Mañana sábado se celebra además la reapertura de la catedral de Notre Dame de París, a la que acudirán jefes de Estado y de Gobierno, entre ellos el presidente electo de Estados Unidos, Donald Trump.
¿Qué ha pasado entonces con el Macron que iluminó Francia y encendió Europa?
Reelegido en 2022 tras volver a vencer a Le Pen, su mandato a lo largo de estos últimos siete años ha venido marcado por el terrorismo salvaje, las crisis encadenadas (económica, social, de refugiados), la pandemia de la Covid, la invasión de Ucrania, los conflictos en África y sus gabinetes autodestructivos, hasta desembocar en una convocatoria adelantada de elecciones legislativas (a todas luces suicida) tras el desmoronamiento electoral en las europeas de junio de 2024.
Con los Juegos Olímpicos en puertas y con el jovencísimo Bardella, delfín de Le Pen, haciendo sonar el cuerno de la victoria y un atropellado Nuevo Frente Popular de izquierda amalgamada a mayor gloria del septuagenario Mélenchon.
Una abrumadora mayoría de los franceses declaró entonces sentir cansancio, cólera, tristeza y miedo. Y votaron que no querían libertad, sino protección.
Que no quieren que les hablen más como adultos, que los comprometan en un plan de prosperidad y liderazgo europeo. Que están cansados, que quieren el arrullo que calma a los niños, esas consignas como cantinelas, lo que tararean siempre los radicales de uno y otro signo.

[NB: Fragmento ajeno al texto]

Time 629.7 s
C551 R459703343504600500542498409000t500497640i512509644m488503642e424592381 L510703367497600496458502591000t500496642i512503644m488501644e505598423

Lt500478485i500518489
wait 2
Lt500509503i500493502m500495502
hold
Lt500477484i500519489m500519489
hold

Sí, en ese precipicio está Francia. Y, con ella, con Alemania de la mano o del cuello, está la Unión Europea.
En Francia ha cristalizado un estado de ánimo que ha acabado por quebrar su legendario chauvinismo. Abocado a la fragmentación, política y social, nuestro país vecino está inmerso en un pesimismo que le pesa como una losa, exacerbado por esa globalización mediática que refuerza la autocompasión y la indignación.
La inestabilidad propia del sur se ha instalado en el centro y norte de Europa, y Macron ha caído en el error (que es una espiral) de ceder para perder.
El problema de base, tras tantas crisis encadenadas, es la división y el enfrentamiento, la incapacidad de negociar, la radicalización sistémica y la debilidad de los números.
Macron era un radical libre que vino a modernizar la dinámica bipartidista caduca. Sin embargo, en el camino ha ido adoptando forma y fondo entre cesaristas, napoleónicas y de Rey Sol, arrasando o eliminando toda dinámica negociadora clásica de partidos, con lo que el caos, el descontento y la disidencia interna no han hecho sino nutrir generosamente a la extrema derecha.
Una extrema derecha que, a pesar de no lograr vencer por tres veces, se ha hecho más fuerte, y ha concebido y moldeado a la criatura de reemplazo, el Terminator Jordan Bardella.
El que terminará siendo, más pronto que tarde, el repuesto definitivo de Macron.